Video by Chisato Moritaka
- Released: October 18, 2023
- Recorded: December 5, 2021 (Matsudo) June 25, 2022 (Sapporo) March 28, 2022 (Haneda)
- Venue: Morino Hall 21, Matsudo, Chiba, Japan (tracks 1–16) Sapporo City Cultural Hall, Sapporo, Hokkaido, Japan (tracks 17–20) Zepp Haneda, Tokyo, Japan (Kono Machi Tour Special)
- Language: Japanese
- Label: Warner Music Japan
- Producer: Yukio Seto

Chisato Moritaka chronology
| Live Rock Alive Complete (2022) | Kono Machi Tour 2020–22 (2023) | Kondo wa More Better yo! 2023–24 (2024) |

Music video
- Official trailer on YouTube

= Kono Machi Tour 2020–22 =

Kono Machi Tour 2020–22 (「この街」TOUR 2020-22) is a live video by Japanese singer-songwriter Chisato Moritaka.

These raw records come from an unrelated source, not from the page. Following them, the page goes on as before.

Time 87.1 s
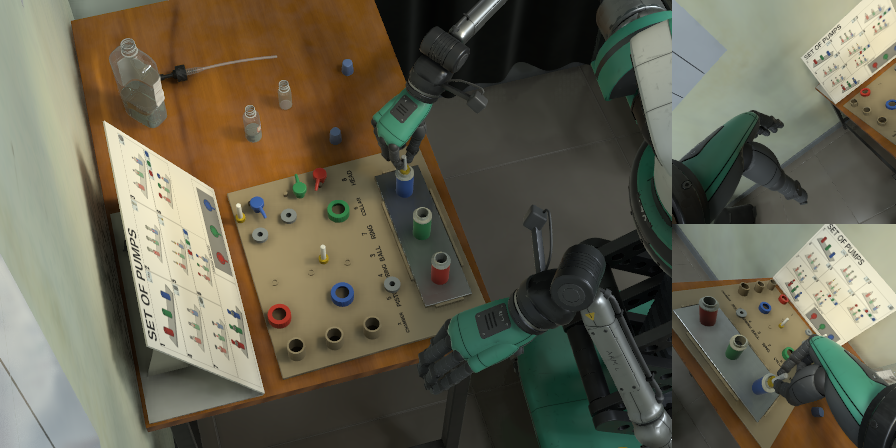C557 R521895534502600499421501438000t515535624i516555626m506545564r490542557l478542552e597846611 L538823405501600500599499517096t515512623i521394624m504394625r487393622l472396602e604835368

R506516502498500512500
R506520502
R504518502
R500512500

Recorded live at the Morino Hall 21 in Matsudo, Chiba on December 5, 2021, the video was released on October 18, 2023, by Warner Music Japan. It also includes four bonus tracks filmed live at the Sapporo City Cultural Hall in Sapporo, Hokkaido on June 25, 2022. The video is offered on Blu-ray and DVD formats; each with an audio CD version of the Morino Hall 21 concert and a 44-page booklet. A Murket Store exclusive box set includes a bonus Blu-ray/UHQCD set featuring Moritaka's concert at Zepp Haneda on March 28, 2022.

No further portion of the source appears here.